Frissonnant à la simple évocation de cette scène bouleversante, j’eus également un pincement au cœur en me rappelant la mort de Boromir, qui me fit me dire que la barque comme lieu de passage vers l’au-delà était un motif récurrent au cinéma. Des barques avec beaucoup d’âmes anonymes et oubliées, qui transitent dans Pirates des Caraïbes : Le Secret du coffre maudit (2006). Des barques ne transportant qu’une seule urne funéraire, mais pas des moindres, comme celle du chef de clan dans Kagemusha (1980) d’Akira Kurosawa.
Mais ces pensées morbides furent rapidement chassées par les rires insouciants d’enfants. Soudain, le doux air d’une musique de Joe Hisaishi me téléporta dans la petite bourgade de Ponyo sur la falaise (2008) du maître Miyazaki, où Sôsuke et Ponyo échappent au ras-de-marée grâce à un petit bateau en plastique que cette dernière transforme en véritable petite embarcation. Des enfants sur une barque : il n’en fallut pas plus pour me souvenir, avec beaucoup de tendresse, des deux jeunes scouts amoureux de Moonrise Kingdom (2012) de Wes Anderson, prenant le large comme pour s’éviter le sérieux du monde adulte. Je me remémorai également les deux amants de Monika (1950) d’Ingmar Bergman, certes un peu plus vieux, mais tout aussi marginaux, fuyant la société en barque pour s’éclipser sur une île déserte. Mais irrémédiablement, cette volonté d’échapper à la société me parut vaine en repensant au Lifeboat (1944) de Hitchcock, où des naufragés reforment petit à petit un véritable microcosme social, sorte de « huis-clos marin » illustrant toute la noirceur et la manipulation inhérentes à l’instinct de survie humain.

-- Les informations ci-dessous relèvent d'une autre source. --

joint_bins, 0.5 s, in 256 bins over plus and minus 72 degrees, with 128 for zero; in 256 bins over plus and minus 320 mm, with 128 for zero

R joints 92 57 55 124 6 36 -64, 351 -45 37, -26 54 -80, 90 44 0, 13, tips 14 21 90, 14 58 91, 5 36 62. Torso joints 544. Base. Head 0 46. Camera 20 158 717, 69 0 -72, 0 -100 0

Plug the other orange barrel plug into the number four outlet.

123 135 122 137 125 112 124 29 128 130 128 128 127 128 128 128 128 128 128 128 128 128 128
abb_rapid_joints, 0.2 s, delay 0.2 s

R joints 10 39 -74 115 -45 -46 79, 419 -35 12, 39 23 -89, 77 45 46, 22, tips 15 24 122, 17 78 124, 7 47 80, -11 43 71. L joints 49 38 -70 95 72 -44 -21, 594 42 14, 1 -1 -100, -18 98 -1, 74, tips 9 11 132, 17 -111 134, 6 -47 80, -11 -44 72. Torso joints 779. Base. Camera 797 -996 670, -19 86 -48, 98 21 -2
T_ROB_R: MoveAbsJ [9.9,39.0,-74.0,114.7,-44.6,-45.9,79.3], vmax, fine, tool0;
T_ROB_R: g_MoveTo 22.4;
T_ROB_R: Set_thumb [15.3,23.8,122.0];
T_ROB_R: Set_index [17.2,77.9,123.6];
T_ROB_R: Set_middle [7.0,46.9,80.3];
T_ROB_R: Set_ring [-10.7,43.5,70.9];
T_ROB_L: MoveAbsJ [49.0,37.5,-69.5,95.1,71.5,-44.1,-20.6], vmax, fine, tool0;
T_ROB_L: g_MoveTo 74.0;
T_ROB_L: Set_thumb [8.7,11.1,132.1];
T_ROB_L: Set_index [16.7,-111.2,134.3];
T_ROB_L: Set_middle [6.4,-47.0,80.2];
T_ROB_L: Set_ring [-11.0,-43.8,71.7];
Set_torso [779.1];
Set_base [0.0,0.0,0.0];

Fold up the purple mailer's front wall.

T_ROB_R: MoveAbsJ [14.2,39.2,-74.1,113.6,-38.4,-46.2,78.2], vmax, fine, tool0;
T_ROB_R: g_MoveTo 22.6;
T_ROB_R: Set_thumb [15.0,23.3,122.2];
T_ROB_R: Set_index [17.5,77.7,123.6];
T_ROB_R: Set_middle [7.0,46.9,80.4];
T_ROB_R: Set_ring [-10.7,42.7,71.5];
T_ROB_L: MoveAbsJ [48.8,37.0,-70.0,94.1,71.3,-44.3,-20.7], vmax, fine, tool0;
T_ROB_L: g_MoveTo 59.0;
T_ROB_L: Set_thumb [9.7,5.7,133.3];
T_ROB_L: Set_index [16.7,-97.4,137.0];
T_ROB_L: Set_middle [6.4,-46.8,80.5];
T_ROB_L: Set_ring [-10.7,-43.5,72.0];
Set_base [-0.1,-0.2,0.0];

Heureusement, grand optimiste que je suis, mes dernières pensées voguèrent vers d’autres eaux. Je fus rempli de légèreté en revoyant défiler les images de Capitaines courageux (1937) de Victor Fleming, où les parties de pêche en barque sont l’occasion pour un jeune garçon de bonne famille et un vieux loup de mer d’apprendre l’un de l’autre, et de tisser progressivement une amitié inattendue. Inévitablement, cette relation quasi-paternelle me rappela ce magnifique Disney largement mésestimé : La Planète au trésor (2002), où Jim est un moussaillon malmené par le cyborg capitaine du bateau volant, et où le canot de sauvetage – lui aussi volant – devient le symbole de la prise d’indépendance, de l’émancipation et du passage à l’âge adulte et ses responsabilités. Enfin, ces pensées positives et pleines d’espérance me portèrent à une ultime rêverie. Je me retrouvai assis dans la barque de Theo, le personnage des Fils de l’homme (2006) d’Alfonso Cuarón, accompagnant cette femme portant en elle un miracle : celui de la vie. Et alors que ce canot d’espoir s’engouffrait lentement dans la brume, telle l’humanité filant vers l’inconnu, je fis le chemin inverse, sortis du brouillard de mes souvenirs et revins tant bien que mal à moi-même, apaisé.